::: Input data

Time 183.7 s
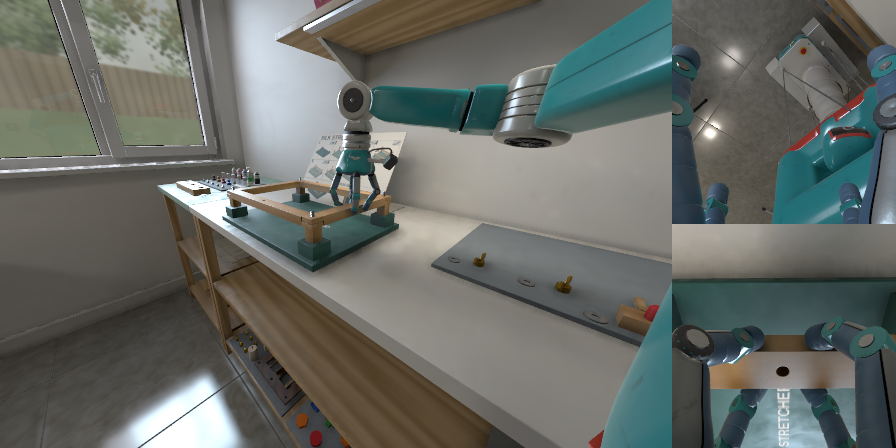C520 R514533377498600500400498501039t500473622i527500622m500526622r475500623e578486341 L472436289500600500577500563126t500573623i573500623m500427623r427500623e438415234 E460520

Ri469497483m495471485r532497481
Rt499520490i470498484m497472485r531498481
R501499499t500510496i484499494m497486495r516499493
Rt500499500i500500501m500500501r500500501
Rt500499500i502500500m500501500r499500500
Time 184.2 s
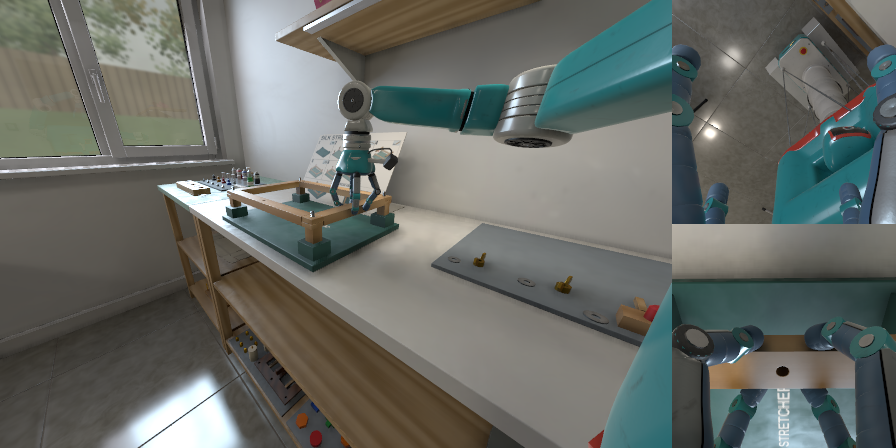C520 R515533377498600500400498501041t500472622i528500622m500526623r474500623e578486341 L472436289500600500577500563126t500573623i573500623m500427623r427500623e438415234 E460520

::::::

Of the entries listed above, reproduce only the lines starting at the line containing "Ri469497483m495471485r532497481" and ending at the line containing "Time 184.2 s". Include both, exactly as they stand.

Ri469497483m495471485r532497481
Rt499520490i470498484m497472485r531498481
R501499499t500510496i484499494m497486495r516499493
Rt500499500i500500501m500500501r500500501
Rt500499500i502500500m500501500r499500500
Time 184.2 s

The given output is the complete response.